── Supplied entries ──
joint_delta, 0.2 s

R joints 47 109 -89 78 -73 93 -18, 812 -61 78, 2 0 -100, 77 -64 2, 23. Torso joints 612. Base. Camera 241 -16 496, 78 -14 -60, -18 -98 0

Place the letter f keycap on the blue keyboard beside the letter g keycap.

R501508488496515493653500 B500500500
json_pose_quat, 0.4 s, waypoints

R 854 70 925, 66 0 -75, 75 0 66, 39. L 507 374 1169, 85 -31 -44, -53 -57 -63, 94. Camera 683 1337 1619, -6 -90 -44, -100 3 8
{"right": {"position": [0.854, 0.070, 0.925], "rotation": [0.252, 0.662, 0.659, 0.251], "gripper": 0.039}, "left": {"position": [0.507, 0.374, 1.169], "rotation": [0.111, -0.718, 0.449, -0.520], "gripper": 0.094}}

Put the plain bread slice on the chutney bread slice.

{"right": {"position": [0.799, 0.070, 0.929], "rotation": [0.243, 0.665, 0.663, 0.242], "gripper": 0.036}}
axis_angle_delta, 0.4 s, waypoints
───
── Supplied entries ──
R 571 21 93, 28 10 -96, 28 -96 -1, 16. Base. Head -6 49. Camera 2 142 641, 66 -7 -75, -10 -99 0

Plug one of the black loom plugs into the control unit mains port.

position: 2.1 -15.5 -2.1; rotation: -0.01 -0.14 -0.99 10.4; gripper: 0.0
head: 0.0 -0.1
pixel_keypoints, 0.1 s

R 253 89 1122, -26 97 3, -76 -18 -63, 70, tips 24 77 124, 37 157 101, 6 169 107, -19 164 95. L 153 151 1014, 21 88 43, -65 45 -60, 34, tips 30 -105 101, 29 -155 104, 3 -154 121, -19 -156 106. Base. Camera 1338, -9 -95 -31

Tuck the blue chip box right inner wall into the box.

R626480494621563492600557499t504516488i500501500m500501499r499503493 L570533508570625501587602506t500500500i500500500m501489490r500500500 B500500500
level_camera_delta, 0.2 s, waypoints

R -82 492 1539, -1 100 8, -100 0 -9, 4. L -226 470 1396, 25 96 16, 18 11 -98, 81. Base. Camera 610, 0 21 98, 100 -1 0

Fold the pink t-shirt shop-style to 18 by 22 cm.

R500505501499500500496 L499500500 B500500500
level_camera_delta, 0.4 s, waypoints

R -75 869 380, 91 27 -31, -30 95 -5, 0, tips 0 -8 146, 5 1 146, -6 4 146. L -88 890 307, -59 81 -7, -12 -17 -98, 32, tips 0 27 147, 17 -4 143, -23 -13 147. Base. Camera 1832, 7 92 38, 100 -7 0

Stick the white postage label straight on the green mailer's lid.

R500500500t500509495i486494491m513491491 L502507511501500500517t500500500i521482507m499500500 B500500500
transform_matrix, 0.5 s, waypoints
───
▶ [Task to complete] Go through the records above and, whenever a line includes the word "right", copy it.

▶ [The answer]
{"right": {"position": [0.854, 0.070, 0.925], "rotation": [0.252, 0.662, 0.659, 0.251], "gripper": 0.039}, "left": {"position": [0.507, 0.374, 1.169], "rotation": [0.111, -0.718, 0.449, -0.520], "gripper": 0.094}}
{"right": {"position": [0.799, 0.070, 0.929], "rotation": [0.243, 0.665, 0.663, 0.242], "gripper": 0.036}}
Tuck the blue chip box right inner wall into the box.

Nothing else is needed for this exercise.